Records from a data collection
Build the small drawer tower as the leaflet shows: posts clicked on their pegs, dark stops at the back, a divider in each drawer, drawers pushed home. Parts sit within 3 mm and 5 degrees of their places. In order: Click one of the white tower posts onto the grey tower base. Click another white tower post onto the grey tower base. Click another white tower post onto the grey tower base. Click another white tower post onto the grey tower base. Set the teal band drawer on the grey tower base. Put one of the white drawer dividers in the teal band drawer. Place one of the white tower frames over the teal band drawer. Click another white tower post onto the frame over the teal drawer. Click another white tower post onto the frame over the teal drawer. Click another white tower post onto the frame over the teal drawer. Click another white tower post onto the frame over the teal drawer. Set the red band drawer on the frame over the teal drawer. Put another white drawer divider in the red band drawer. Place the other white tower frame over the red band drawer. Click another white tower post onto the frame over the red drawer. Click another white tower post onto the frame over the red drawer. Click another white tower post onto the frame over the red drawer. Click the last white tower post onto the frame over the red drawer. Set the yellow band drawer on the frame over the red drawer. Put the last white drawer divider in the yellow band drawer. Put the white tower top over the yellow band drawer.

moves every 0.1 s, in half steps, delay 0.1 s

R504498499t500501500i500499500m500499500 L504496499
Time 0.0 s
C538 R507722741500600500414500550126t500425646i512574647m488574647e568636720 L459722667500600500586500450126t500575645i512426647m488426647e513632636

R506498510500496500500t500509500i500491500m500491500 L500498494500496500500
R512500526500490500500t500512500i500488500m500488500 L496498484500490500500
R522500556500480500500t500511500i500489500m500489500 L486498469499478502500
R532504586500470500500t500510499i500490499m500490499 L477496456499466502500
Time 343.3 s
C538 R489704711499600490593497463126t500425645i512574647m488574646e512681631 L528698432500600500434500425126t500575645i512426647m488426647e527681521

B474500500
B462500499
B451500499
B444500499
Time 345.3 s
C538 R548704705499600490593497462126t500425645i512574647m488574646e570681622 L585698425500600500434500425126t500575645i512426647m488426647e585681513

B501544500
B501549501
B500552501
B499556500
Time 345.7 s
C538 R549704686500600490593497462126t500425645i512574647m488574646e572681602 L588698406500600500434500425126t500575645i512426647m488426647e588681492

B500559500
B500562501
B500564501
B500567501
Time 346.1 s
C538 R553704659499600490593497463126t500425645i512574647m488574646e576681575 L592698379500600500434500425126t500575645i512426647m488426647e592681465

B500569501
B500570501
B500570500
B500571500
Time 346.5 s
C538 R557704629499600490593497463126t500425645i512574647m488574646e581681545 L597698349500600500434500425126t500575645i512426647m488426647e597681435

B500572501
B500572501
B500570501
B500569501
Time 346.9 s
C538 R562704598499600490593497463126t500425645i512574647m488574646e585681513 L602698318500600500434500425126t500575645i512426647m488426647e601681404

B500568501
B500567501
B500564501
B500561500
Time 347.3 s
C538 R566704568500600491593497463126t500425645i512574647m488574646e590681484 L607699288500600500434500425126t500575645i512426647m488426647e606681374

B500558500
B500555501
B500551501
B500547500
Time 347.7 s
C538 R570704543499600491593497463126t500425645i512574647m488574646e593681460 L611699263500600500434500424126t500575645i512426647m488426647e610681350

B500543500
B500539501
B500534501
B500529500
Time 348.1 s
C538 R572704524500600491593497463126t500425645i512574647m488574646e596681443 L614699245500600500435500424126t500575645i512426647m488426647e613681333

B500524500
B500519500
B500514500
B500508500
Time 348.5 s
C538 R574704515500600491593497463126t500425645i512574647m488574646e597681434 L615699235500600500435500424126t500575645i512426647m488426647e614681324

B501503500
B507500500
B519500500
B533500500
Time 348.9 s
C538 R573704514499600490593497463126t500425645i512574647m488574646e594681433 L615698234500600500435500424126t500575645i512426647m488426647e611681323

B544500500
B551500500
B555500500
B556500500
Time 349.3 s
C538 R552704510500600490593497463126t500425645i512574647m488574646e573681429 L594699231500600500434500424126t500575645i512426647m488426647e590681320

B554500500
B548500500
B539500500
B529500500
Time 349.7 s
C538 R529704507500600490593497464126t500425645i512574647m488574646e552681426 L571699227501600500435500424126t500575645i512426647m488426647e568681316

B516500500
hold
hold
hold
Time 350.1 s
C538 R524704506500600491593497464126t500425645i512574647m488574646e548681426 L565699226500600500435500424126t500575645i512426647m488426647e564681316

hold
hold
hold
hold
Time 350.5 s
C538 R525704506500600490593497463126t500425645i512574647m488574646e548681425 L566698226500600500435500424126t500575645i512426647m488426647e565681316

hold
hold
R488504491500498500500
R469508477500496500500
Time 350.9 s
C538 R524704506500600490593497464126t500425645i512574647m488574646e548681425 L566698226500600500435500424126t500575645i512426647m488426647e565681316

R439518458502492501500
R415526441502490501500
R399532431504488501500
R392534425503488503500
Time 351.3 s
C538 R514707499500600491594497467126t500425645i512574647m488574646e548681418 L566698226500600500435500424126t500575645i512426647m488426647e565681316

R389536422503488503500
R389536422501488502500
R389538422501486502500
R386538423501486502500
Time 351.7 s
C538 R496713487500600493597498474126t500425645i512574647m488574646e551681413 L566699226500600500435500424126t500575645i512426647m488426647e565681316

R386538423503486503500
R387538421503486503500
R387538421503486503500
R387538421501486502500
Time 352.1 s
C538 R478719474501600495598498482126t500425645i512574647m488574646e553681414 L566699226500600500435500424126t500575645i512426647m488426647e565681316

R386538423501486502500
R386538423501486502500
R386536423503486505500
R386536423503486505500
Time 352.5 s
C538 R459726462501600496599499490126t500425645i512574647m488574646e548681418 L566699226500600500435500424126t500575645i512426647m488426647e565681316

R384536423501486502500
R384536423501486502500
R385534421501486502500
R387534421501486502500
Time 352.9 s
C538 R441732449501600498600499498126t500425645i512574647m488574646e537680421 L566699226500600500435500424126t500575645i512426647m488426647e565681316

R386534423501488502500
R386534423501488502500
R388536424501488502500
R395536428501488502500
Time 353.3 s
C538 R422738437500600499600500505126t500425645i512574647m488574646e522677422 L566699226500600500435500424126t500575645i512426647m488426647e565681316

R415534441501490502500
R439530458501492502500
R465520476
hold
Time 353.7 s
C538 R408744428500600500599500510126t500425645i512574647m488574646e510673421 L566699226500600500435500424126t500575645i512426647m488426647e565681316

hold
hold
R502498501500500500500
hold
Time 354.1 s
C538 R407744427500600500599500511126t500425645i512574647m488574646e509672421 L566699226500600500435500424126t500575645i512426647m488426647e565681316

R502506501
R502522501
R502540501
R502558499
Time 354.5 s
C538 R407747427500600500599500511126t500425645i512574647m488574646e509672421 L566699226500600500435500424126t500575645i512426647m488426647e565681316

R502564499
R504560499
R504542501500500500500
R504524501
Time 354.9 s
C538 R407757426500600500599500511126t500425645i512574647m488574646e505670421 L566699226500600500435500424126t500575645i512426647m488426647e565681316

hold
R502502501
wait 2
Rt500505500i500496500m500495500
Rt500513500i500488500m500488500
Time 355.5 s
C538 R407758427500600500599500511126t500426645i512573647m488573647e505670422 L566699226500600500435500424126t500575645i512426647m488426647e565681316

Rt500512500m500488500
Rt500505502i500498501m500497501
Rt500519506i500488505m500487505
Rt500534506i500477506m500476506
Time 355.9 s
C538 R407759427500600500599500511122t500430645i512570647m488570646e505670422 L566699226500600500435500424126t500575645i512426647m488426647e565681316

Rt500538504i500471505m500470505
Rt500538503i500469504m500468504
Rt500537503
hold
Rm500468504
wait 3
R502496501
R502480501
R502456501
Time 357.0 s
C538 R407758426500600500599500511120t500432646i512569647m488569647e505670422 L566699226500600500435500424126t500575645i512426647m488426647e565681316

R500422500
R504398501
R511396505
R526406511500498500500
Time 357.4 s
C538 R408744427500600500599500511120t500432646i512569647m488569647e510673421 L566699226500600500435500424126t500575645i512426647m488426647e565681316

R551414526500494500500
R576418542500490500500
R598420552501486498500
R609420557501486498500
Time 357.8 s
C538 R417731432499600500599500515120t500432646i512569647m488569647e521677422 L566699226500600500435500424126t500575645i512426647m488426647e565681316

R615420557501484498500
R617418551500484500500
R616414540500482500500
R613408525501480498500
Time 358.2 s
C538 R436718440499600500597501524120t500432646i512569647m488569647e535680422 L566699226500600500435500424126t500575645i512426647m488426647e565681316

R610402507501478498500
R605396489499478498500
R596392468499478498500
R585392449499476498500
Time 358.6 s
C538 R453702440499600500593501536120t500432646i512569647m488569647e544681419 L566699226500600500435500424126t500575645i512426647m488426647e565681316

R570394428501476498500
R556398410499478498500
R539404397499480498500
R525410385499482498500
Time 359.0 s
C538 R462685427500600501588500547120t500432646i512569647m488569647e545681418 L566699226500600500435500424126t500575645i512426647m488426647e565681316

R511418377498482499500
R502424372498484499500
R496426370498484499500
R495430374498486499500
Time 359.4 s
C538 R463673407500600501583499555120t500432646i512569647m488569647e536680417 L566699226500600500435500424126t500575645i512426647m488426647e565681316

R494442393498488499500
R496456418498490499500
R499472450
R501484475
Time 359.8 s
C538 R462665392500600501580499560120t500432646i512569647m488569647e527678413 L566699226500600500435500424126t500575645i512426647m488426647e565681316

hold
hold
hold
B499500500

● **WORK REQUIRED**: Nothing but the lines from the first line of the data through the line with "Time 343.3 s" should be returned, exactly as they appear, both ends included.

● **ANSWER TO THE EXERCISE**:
Build the small drawer tower as the leaflet shows: posts clicked on their pegs, dark stops at the back, a divider in each drawer, drawers pushed home. Parts sit within 3 mm and 5 degrees of their places. In order: Click one of the white tower posts onto the grey tower base. Click another white tower post onto the grey tower base. Click another white tower post onto the grey tower base. Click another white tower post onto the grey tower base. Set the teal band drawer on the grey tower base. Put one of the white drawer dividers in the teal band drawer. Place one of the white tower frames over the teal band drawer. Click another white tower post onto the frame over the teal drawer. Click another white tower post onto the frame over the teal drawer. Click another white tower post onto the frame over the teal drawer. Click another white tower post onto the frame over the teal drawer. Set the red band drawer on the frame over the teal drawer. Put another white drawer divider in the red band drawer. Place the other white tower frame over the red band drawer. Click another white tower post onto the frame over the red drawer. Click another white tower post onto the frame over the red drawer. Click another white tower post onto the frame over the red drawer. Click the last white tower post onto the frame over the red drawer. Set the yellow band drawer on the frame over the red drawer. Put the last white drawer divider in the yellow band drawer. Put the white tower top over the yellow band drawer.

moves every 0.1 s, in half steps, delay 0.1 s

R504498499t500501500i500499500m500499500 L504496499
Time 0.0 s
C538 R507722741500600500414500550126t500425646i512574647m488574647e568636720 L459722667500600500586500450126t500575645i512426647m488426647e513632636

R506498510500496500500t500509500i500491500m500491500 L500498494500496500500
R512500526500490500500t500512500i500488500m500488500 L496498484500490500500
R522500556500480500500t500511500i500489500m500489500 L486498469499478502500
R532504586500470500500t500510499i500490499m500490499 L477496456499466502500
Time 343.3 s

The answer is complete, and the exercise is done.